There is a lot of redundant code here.
b.FoodCategories.Where(x => x.BrandId == b.BrandId)
b.FoodCategories already expresses the food categories of this particular brand b. You don't need the Where.
The same applies to
c.Products.Where(y => y.FoodCategoryId == c.FoodCategoryId ... )
Here's an improved version of your (second) snippet:
var brands = _context.Brands
.Select(b => new
{
b,
FoodCategories = b.FoodCategories
.Select(c => new
{
c,
Products = c.Products
.Select(p => new
{
p,
File = p.FileDetail
})
})
})
.AsEnumerable()
.Select(z => z.b)
.ToList();
This should make it clearer that the custom Select logic isn't necessary. All you're doing is loading the related entities into properties of the same name. You can simply rely on the existing entities and their relations, there's no reason to define the same relationship again.
The only reason a custom Select would be desirable here was if:
You wanted to limit the retrieved columns in order to lower the data size (useful for large queries)
You want to selectively load children, not just all related children. Your code suggest that you want this, but then you say "But it is not returning all the product items" so I conclude that you don't want to filter the products on their sugar content.
Why your Include didn't work.
SImply put: you cannot use Where statements in includes.
Include statements are based on the structure of the entities, whereas a Where only filters data from a set. One has nothing to do with the other.
And even though you'd think it'd be nice to do something like "include the parent only if they have an active status", that's simply not how Include was designed to work.
Include boils down to "for every [type1], also load their related [type2]". This will be done for every [type1] object that your query will instantiate and it will load every related [type2].
Taking the next step in refactoring the above snippet:
var brands = _context.Brands
.Include(b => b.FoodCategories)
.Include(b => b.FoodCategories.Select(fc => fc.Products))
.Include(b => b.FoodCategories.Select(fc => fc.Products.Select(p => p.FileDetail)))
.ToList();
The includes give Entity Framework specific instructions:
For every loaded brand, load its related food categories.
For every loaded food category, load its related products.
For every loaded product, load its related file details.
Notice that it does not instruct WHICH brands should be loaded! This is an important distinction to make. The Include statements do not in any way filter the data, they only explain what additional data needs to be retrieved for every entry that will be loaded.
Which entries will be loaded has not been defined yet.

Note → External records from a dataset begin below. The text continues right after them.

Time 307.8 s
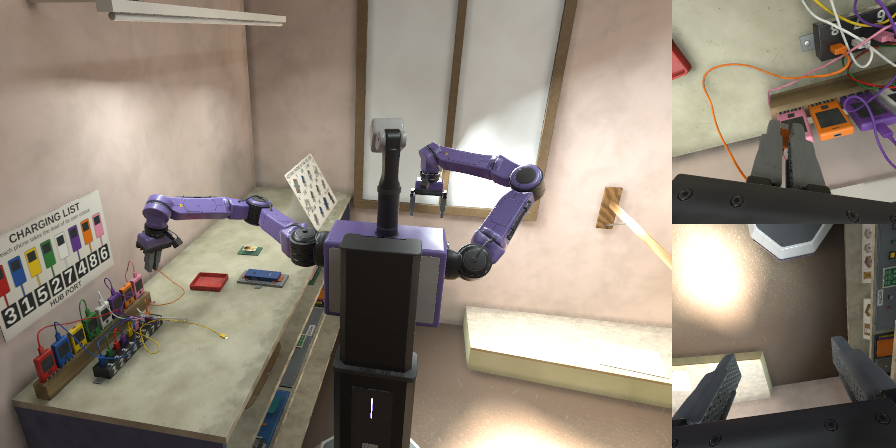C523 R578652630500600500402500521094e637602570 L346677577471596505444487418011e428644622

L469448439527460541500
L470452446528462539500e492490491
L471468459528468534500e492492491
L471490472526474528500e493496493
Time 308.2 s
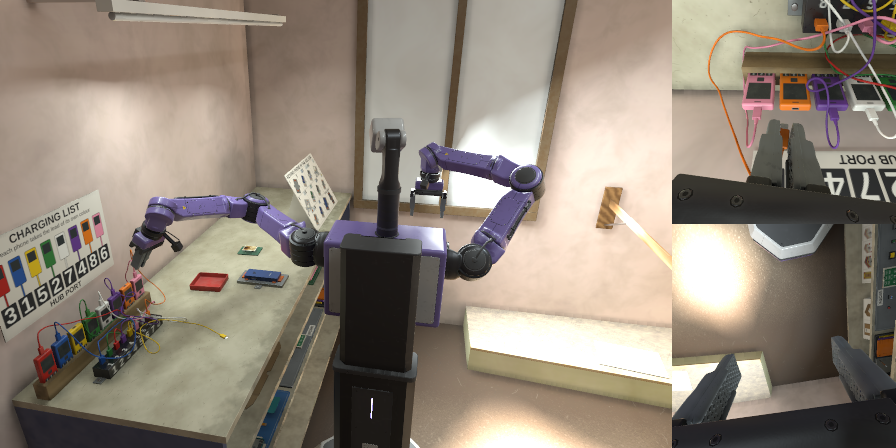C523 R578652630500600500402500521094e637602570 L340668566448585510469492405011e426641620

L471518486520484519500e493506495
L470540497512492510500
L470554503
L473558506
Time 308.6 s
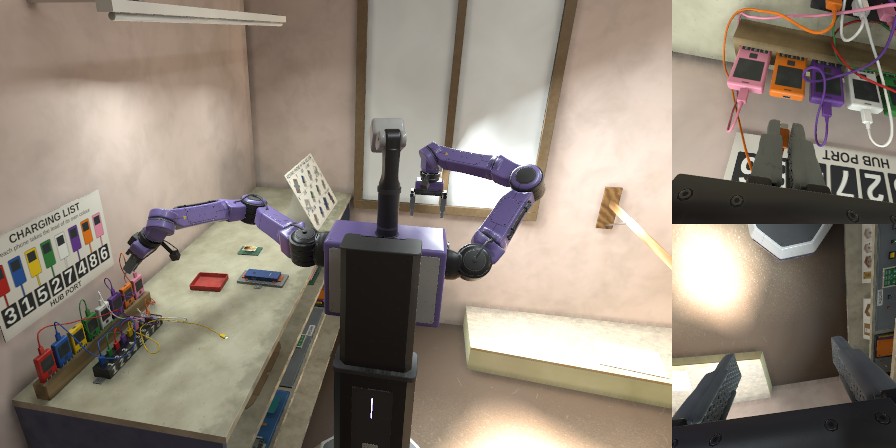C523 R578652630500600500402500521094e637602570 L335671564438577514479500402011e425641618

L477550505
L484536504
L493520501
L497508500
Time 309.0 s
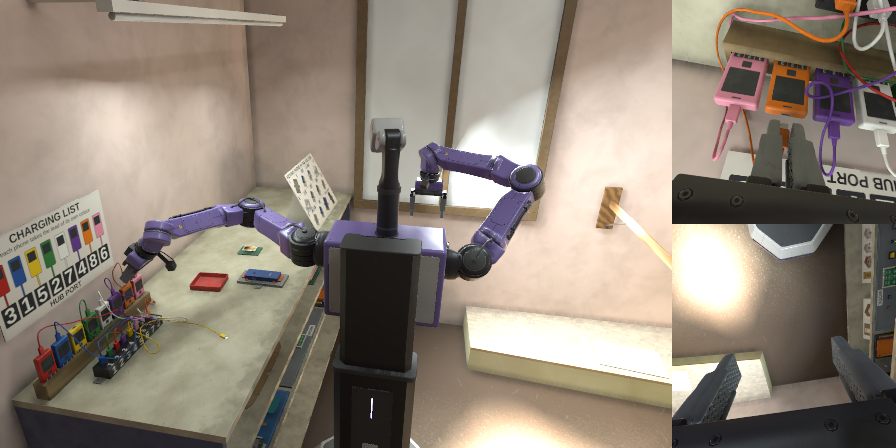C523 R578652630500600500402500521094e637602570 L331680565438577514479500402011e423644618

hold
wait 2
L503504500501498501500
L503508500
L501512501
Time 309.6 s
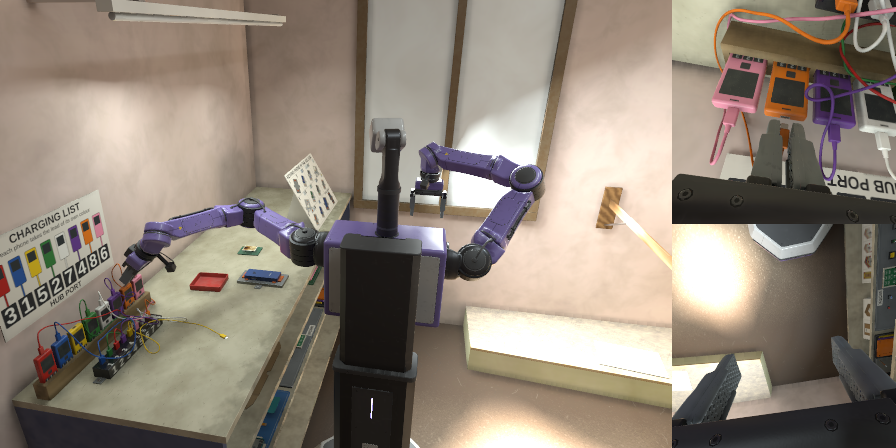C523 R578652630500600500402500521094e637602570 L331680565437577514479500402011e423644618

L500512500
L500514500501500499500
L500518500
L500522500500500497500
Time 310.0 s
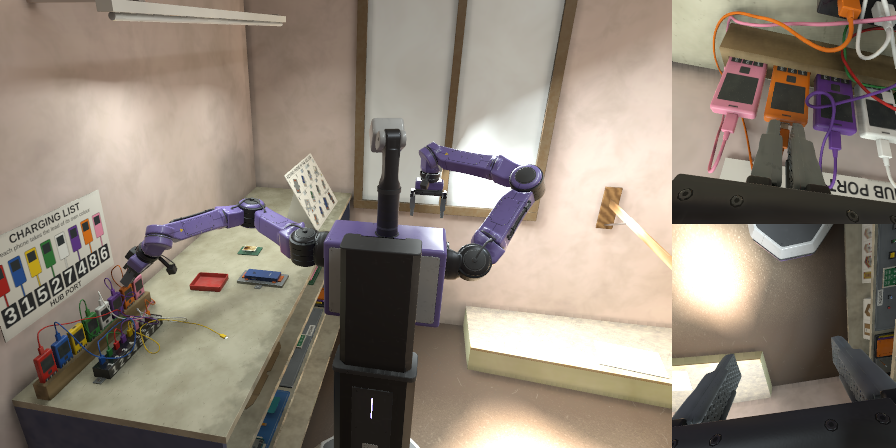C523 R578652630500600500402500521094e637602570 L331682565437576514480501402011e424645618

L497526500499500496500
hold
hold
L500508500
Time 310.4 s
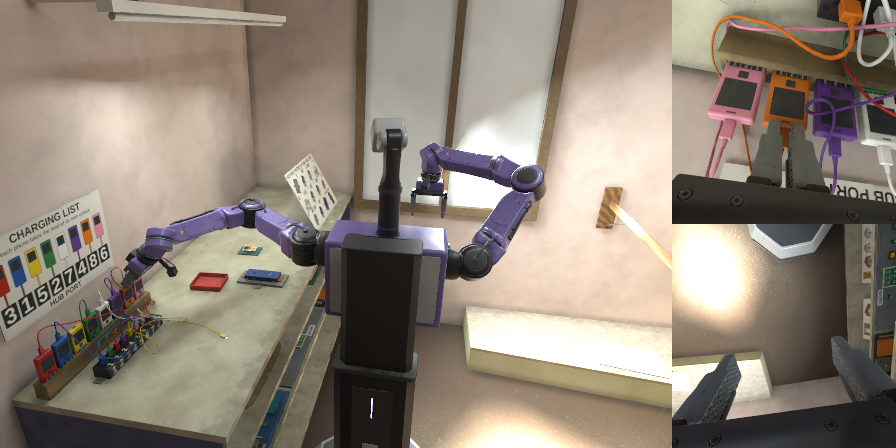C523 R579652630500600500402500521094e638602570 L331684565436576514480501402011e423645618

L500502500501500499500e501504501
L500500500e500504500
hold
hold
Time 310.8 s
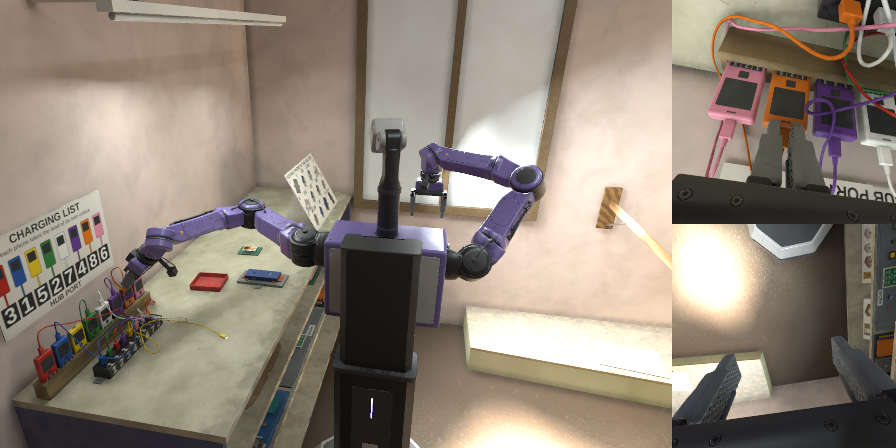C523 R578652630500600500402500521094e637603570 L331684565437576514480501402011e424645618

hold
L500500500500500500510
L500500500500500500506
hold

By default, you get the whole dataset, but you can apply further filtering using Where statements before you load the data.
Think of it this way:
A restaurant wants every new customer's mother to give permission to serve dessert to the customer. Therefore, the restaurant drafts a rule: "every customer must bring their mother".

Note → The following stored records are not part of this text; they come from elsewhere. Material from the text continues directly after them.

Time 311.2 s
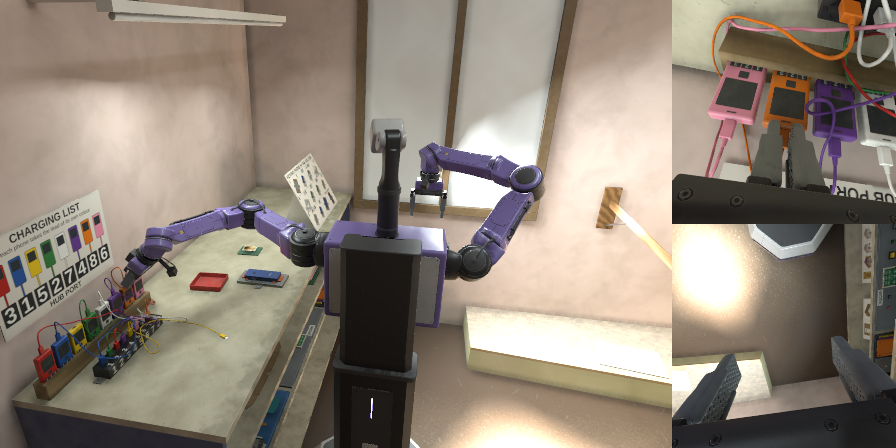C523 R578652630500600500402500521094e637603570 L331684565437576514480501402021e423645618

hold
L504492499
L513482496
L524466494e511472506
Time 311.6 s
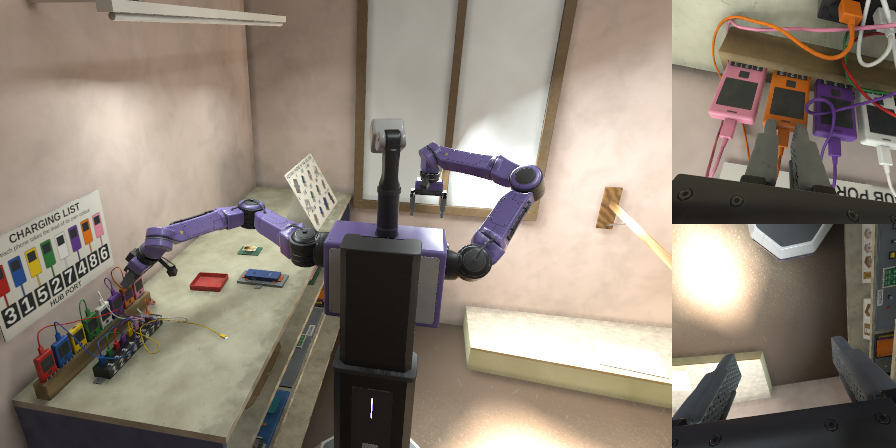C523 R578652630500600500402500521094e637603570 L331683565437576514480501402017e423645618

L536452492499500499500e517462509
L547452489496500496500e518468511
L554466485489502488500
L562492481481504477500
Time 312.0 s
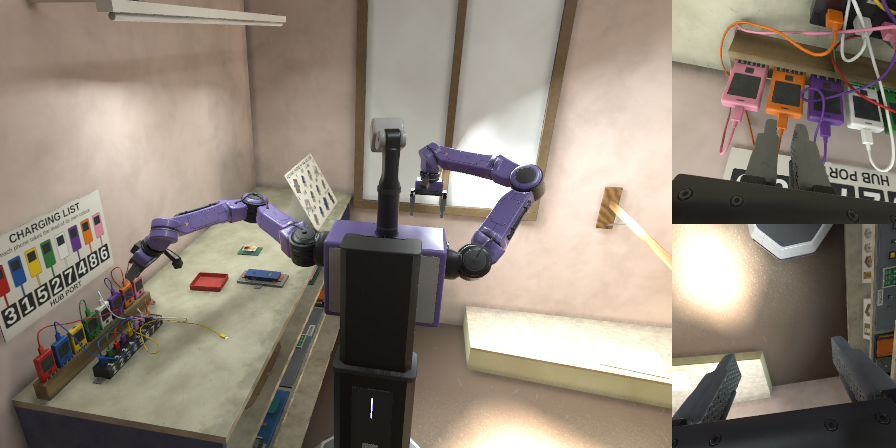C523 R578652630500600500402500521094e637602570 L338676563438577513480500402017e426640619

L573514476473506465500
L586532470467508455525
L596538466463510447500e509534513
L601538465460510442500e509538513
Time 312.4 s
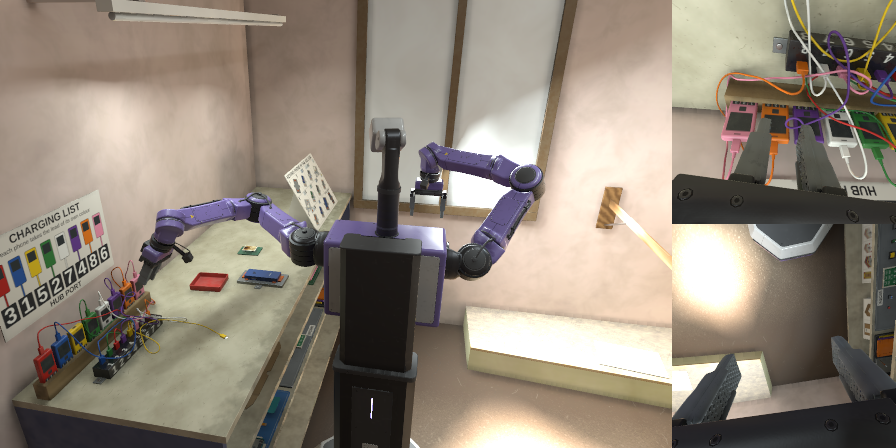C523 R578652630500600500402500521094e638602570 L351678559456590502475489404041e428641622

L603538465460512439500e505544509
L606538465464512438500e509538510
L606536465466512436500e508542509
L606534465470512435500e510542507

This is the equivalent of db.Customers.Include(c => c.Mother).
This does not state which customers are allowed to visit the restaurant. It only states that any customer that visits the restaurant must bring their mother (if they have no mother, they will bring null instead).
Notice how this rule applies regardless of which customers visit the restaurant:
Ladies night: db.Customers.Include(c => c.Mother).Where(c => c.IsFemale)

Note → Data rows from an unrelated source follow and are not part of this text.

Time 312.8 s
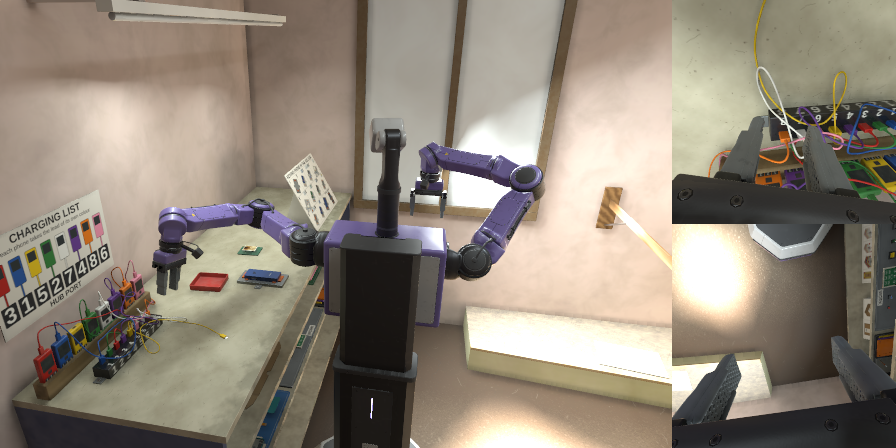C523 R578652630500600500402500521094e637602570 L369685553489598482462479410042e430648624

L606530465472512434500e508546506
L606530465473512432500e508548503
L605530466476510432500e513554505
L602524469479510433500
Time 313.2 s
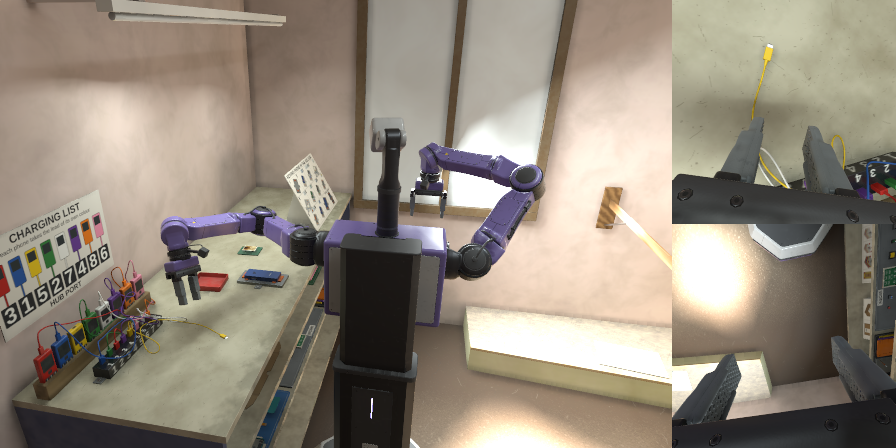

Parents night: db.Customers.Include(c => c.Mother).Where(c => c.Children.Any())
People whose father is named Bob night: db.Customers.Include(c => c.Mother).Where(c => c.Father.Name == "Bob")
Take note of the third example. Even though you filter on the father, you will only load the mother entity. It's perfectly possible to filter items on related entity values without actually loading the entities themselves (fathers).
You may ask yourself "why Select?". That's a good question, because it's not intuitive here.
Ideally, you'd want to do something like
context.Brand.Include(b => b.FoodCategories.Products.FileDetails)
But this is not possible because of a limitation in the language. FoodCategories is a List<FoodCategory>, which does not have a Products property.
However, FoodCategory itself does have a Products property. This is why Select is used: it allows you to access the properties of the list element's type, rather than the list itself.
Internally, EF is going to deconstruct your Select statement (which is an Expression) and it will figure out which property you want to be loaded. Don't worry too much about how EF works behind the scenes. It's not always pretty.
The Include/Select syntax is not the prettiest. Especially when you drill down multiple levels, it becomes cumbersome to write (and read).
So I suggest you invert your approach (start at the lowest child, drill up to the parent). Technically, it yields the same result, but it allows for a neater Include syntax:
var brands = context.FileDetails
.Include(fd => fd.Product)
.Include(fd => fd.Product.FoodCategory)
.Include(fd => fd.Product.FoodCategory.Brand)
.Select(fd => fd.Product.FoodCategory.Brand)
Now you don't need any nasty Select workaround in order to reference the related types.
Do note that you need to put an Include for every step! You can't just use the last Include and skip the others. EF does not infer that it needs to load multiple relations from a single Include.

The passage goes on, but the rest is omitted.